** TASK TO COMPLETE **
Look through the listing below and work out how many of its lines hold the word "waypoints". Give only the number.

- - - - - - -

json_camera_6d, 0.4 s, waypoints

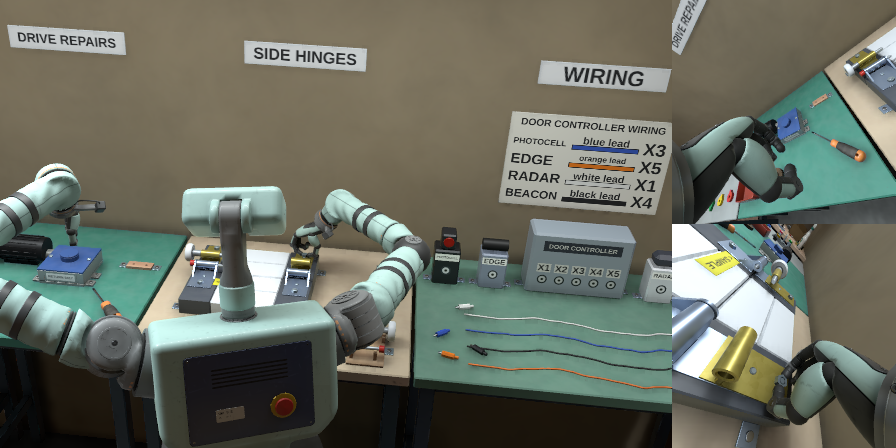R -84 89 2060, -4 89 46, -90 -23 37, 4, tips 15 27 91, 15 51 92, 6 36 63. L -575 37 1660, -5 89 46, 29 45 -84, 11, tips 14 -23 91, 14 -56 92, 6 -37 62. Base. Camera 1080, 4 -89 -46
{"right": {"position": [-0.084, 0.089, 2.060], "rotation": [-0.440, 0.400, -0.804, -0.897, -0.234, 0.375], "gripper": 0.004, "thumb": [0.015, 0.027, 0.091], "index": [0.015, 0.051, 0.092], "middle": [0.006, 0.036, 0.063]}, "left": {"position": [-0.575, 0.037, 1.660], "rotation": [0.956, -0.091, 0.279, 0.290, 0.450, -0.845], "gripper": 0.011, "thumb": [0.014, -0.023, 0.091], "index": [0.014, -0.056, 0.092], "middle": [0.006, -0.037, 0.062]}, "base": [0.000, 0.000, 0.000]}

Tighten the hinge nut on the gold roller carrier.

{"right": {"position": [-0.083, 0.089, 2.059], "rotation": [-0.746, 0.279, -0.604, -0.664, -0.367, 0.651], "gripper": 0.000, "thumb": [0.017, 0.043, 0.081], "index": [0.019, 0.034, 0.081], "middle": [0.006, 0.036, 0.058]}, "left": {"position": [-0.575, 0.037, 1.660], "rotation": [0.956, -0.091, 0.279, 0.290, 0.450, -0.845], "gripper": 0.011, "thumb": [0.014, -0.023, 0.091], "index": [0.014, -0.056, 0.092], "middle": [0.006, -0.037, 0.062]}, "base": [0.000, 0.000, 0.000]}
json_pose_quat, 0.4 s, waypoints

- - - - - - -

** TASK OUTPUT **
2